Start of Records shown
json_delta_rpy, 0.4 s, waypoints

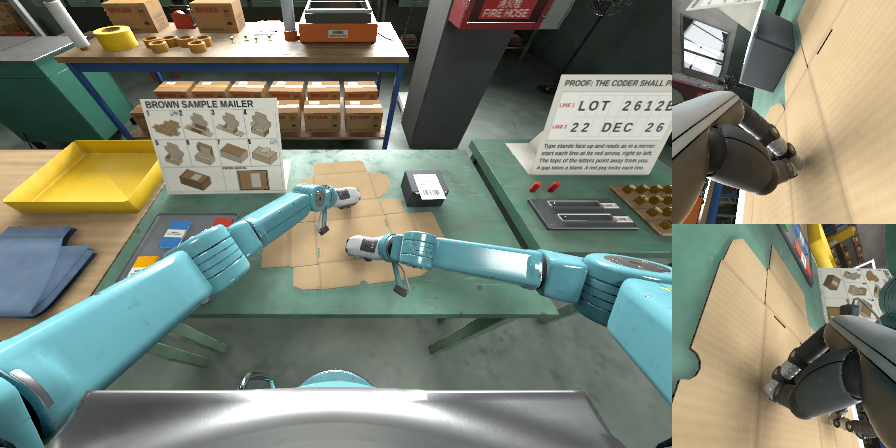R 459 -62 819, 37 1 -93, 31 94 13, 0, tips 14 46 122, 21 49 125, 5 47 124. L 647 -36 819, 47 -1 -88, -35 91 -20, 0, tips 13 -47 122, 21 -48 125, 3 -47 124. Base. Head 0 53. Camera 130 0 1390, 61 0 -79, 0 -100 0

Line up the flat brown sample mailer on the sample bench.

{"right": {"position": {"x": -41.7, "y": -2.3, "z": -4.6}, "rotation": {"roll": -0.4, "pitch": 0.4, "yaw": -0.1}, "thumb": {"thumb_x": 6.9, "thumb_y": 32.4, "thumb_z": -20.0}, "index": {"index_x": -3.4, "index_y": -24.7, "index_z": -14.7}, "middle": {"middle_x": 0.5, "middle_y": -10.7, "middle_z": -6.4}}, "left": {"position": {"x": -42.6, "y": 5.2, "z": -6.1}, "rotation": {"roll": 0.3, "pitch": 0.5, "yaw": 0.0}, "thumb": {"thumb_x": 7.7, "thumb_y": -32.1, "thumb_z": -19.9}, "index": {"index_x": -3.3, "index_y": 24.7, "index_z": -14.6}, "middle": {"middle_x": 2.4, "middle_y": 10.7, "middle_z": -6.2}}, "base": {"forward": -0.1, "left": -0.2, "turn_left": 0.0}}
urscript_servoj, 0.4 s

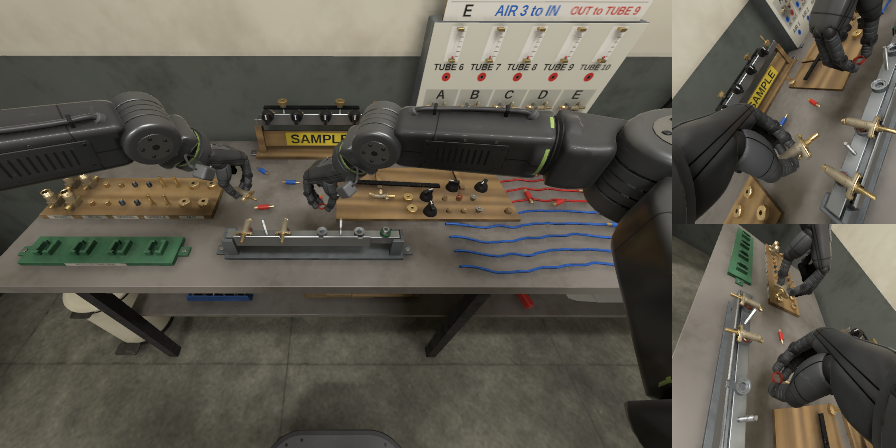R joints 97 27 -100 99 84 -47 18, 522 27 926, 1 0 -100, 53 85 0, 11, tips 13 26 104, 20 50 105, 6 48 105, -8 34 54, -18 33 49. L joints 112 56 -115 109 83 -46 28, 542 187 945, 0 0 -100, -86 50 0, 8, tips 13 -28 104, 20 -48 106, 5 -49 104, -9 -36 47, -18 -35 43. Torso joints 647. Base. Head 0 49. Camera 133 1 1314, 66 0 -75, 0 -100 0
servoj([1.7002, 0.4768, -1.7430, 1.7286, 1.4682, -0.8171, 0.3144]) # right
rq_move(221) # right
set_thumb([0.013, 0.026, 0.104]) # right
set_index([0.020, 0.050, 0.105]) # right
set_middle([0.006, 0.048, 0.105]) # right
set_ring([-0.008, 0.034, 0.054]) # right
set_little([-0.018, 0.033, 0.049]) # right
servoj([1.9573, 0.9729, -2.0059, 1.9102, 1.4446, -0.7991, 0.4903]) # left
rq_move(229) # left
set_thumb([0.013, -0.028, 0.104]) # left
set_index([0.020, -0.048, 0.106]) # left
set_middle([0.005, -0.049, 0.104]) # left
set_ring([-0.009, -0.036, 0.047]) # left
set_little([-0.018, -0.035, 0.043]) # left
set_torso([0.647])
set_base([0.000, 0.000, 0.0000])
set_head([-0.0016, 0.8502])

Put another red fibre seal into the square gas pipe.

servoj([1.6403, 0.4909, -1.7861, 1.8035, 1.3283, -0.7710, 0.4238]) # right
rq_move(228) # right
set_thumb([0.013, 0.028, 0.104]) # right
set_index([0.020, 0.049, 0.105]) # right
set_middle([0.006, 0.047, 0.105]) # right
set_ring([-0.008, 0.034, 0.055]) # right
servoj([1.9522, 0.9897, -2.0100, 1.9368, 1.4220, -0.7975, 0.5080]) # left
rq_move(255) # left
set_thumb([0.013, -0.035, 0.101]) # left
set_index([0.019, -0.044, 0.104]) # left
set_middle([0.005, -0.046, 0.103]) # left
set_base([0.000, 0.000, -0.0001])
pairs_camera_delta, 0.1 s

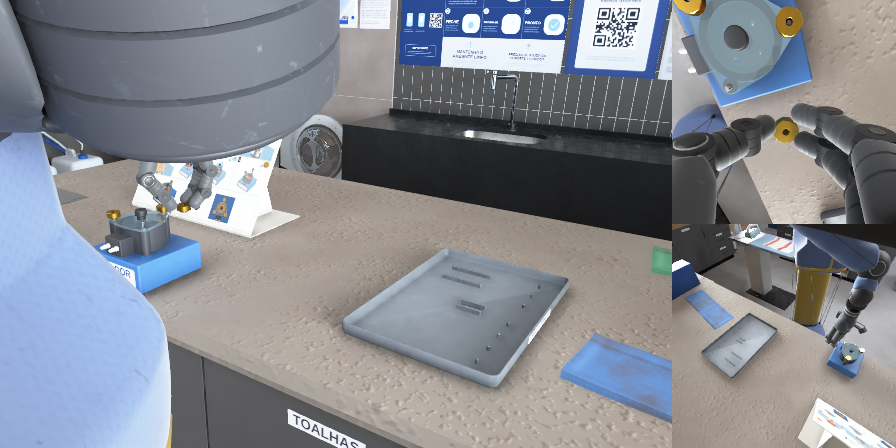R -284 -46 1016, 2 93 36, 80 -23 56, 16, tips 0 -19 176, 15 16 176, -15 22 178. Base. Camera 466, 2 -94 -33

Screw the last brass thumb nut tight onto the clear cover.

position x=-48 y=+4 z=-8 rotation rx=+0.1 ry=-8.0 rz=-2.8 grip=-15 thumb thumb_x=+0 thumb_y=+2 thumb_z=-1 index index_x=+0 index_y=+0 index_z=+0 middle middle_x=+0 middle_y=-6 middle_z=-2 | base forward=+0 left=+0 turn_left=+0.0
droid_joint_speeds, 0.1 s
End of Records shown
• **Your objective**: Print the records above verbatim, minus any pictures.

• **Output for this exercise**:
json_delta_rpy, 0.4 s, waypoints

R 459 -62 819, 37 1 -93, 31 94 13, 0, tips 14 46 122, 21 49 125, 5 47 124. L 647 -36 819, 47 -1 -88, -35 91 -20, 0, tips 13 -47 122, 21 -48 125, 3 -47 124. Base. Head 0 53. Camera 130 0 1390, 61 0 -79, 0 -100 0

Line up the flat brown sample mailer on the sample bench.

{"right": {"position": {"x": -41.7, "y": -2.3, "z": -4.6}, "rotation": {"roll": -0.4, "pitch": 0.4, "yaw": -0.1}, "thumb": {"thumb_x": 6.9, "thumb_y": 32.4, "thumb_z": -20.0}, "index": {"index_x": -3.4, "index_y": -24.7, "index_z": -14.7}, "middle": {"middle_x": 0.5, "middle_y": -10.7, "middle_z": -6.4}}, "left": {"position": {"x": -42.6, "y": 5.2, "z": -6.1}, "rotation": {"roll": 0.3, "pitch": 0.5, "yaw": 0.0}, "thumb": {"thumb_x": 7.7, "thumb_y": -32.1, "thumb_z": -19.9}, "index": {"index_x": -3.3, "index_y": 24.7, "index_z": -14.6}, "middle": {"middle_x": 2.4, "middle_y": 10.7, "middle_z": -6.2}}, "base": {"forward": -0.1, "left": -0.2, "turn_left": 0.0}}
urscript_servoj, 0.4 s

R joints 97 27 -100 99 84 -47 18, 522 27 926, 1 0 -100, 53 85 0, 11, tips 13 26 104, 20 50 105, 6 48 105, -8 34 54, -18 33 49. L joints 112 56 -115 109 83 -46 28, 542 187 945, 0 0 -100, -86 50 0, 8, tips 13 -28 104, 20 -48 106, 5 -49 104, -9 -36 47, -18 -35 43. Torso joints 647. Base. Head 0 49. Camera 133 1 1314, 66 0 -75, 0 -100 0
servoj([1.7002, 0.4768, -1.7430, 1.7286, 1.4682, -0.8171, 0.3144]) # right
rq_move(221) # right
set_thumb([0.013, 0.026, 0.104]) # right
set_index([0.020, 0.050, 0.105]) # right
set_middle([0.006, 0.048, 0.105]) # right
set_ring([-0.008, 0.034, 0.054]) # right
set_little([-0.018, 0.033, 0.049]) # right
servoj([1.9573, 0.9729, -2.0059, 1.9102, 1.4446, -0.7991, 0.4903]) # left
rq_move(229) # left
set_thumb([0.013, -0.028, 0.104]) # left
set_index([0.020, -0.048, 0.106]) # left
set_middle([0.005, -0.049, 0.104]) # left
set_ring([-0.009, -0.036, 0.047]) # left
set_little([-0.018, -0.035, 0.043]) # left
set_torso([0.647])
set_base([0.000, 0.000, 0.0000])
set_head([-0.0016, 0.8502])

Put another red fibre seal into the square gas pipe.

servoj([1.6403, 0.4909, -1.7861, 1.8035, 1.3283, -0.7710, 0.4238]) # right
rq_move(228) # right
set_thumb([0.013, 0.028, 0.104]) # right
set_index([0.020, 0.049, 0.105]) # right
set_middle([0.006, 0.047, 0.105]) # right
set_ring([-0.008, 0.034, 0.055]) # right
servoj([1.9522, 0.9897, -2.0100, 1.9368, 1.4220, -0.7975, 0.5080]) # left
rq_move(255) # left
set_thumb([0.013, -0.035, 0.101]) # left
set_index([0.019, -0.044, 0.104]) # left
set_middle([0.005, -0.046, 0.103]) # left
set_base([0.000, 0.000, -0.0001])
pairs_camera_delta, 0.1 s

R -284 -46 1016, 2 93 36, 80 -23 56, 16, tips 0 -19 176, 15 16 176, -15 22 178. Base. Camera 466, 2 -94 -33

Screw the last brass thumb nut tight onto the clear cover.

position x=-48 y=+4 z=-8 rotation rx=+0.1 ry=-8.0 rz=-2.8 grip=-15 thumb thumb_x=+0 thumb_y=+2 thumb_z=-1 index index_x=+0 index_y=+0 index_z=+0 middle middle_x=+0 middle_y=-6 middle_z=-2 | base forward=+0 left=+0 turn_left=+0.0
droid_joint_speeds, 0.1 s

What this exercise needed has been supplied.